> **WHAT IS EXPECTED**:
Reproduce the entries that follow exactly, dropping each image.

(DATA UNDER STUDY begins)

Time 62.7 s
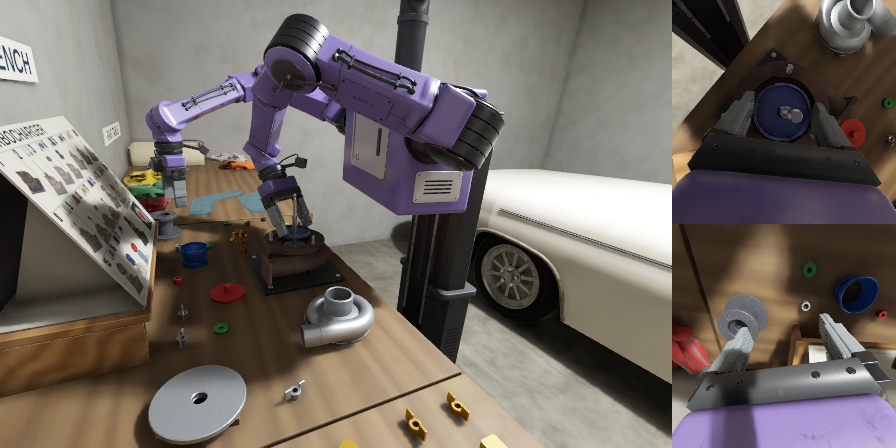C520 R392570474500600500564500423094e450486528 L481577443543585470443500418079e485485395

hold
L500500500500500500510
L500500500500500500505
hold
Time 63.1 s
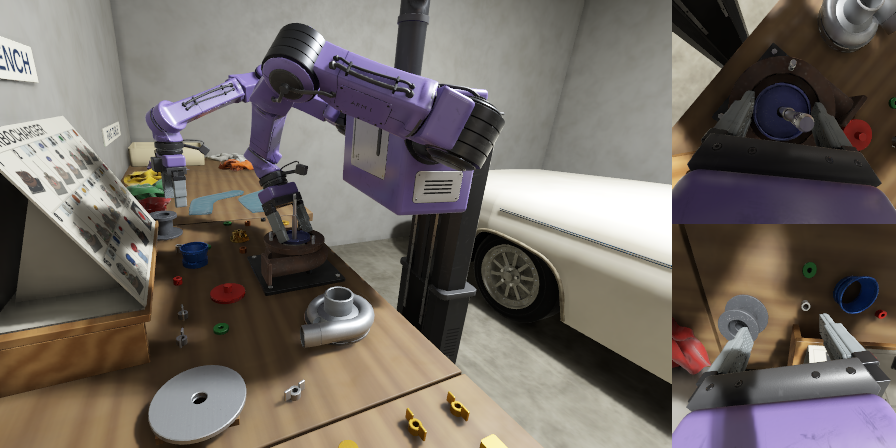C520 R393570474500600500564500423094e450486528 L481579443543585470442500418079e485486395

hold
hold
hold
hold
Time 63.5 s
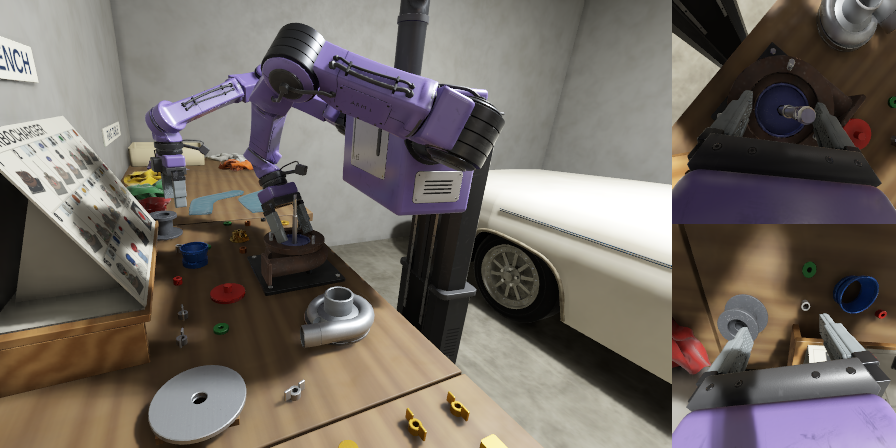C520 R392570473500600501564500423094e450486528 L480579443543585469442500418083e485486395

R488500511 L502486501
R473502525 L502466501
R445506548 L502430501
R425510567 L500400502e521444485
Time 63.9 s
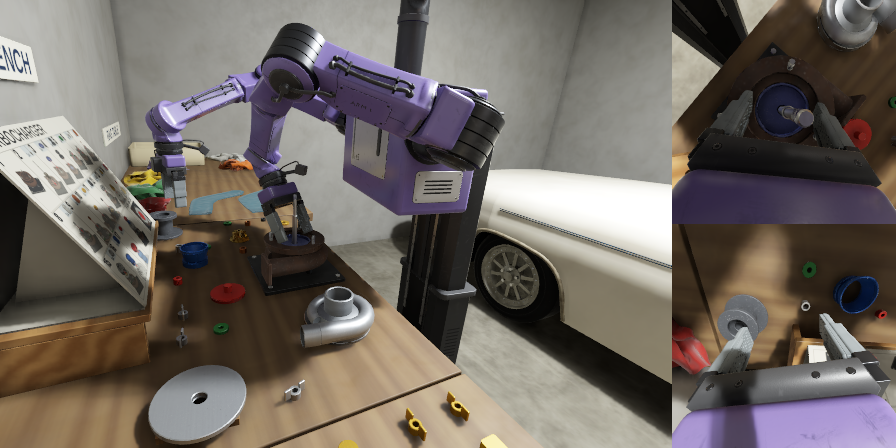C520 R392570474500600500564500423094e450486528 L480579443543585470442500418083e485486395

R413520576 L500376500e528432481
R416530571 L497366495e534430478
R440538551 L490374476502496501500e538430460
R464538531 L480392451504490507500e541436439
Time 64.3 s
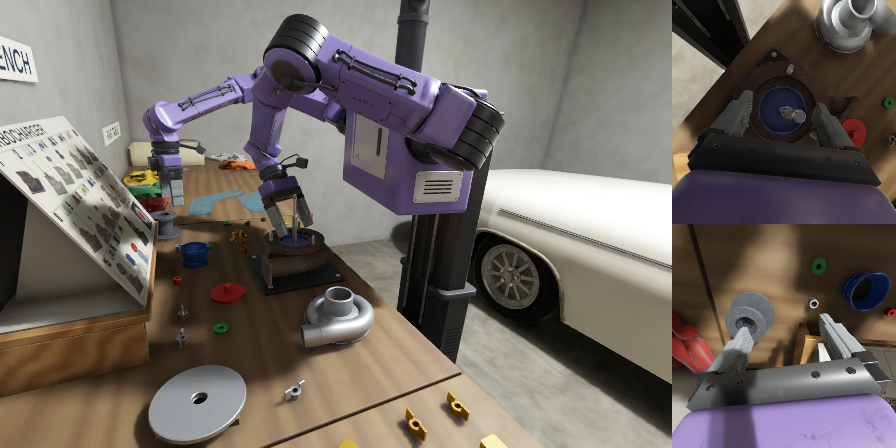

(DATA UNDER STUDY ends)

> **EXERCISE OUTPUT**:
Time 62.7 s
C520 R392570474500600500564500423094e450486528 L481577443543585470443500418079e485485395

hold
L500500500500500500510
L500500500500500500505
hold
Time 63.1 s
C520 R393570474500600500564500423094e450486528 L481579443543585470442500418079e485486395

hold
hold
hold
hold
Time 63.5 s
C520 R392570473500600501564500423094e450486528 L480579443543585469442500418083e485486395

R488500511 L502486501
R473502525 L502466501
R445506548 L502430501
R425510567 L500400502e521444485
Time 63.9 s
C520 R392570474500600500564500423094e450486528 L480579443543585470442500418083e485486395

R413520576 L500376500e528432481
R416530571 L497366495e534430478
R440538551 L490374476502496501500e538430460
R464538531 L480392451504490507500e541436439
Time 64.3 s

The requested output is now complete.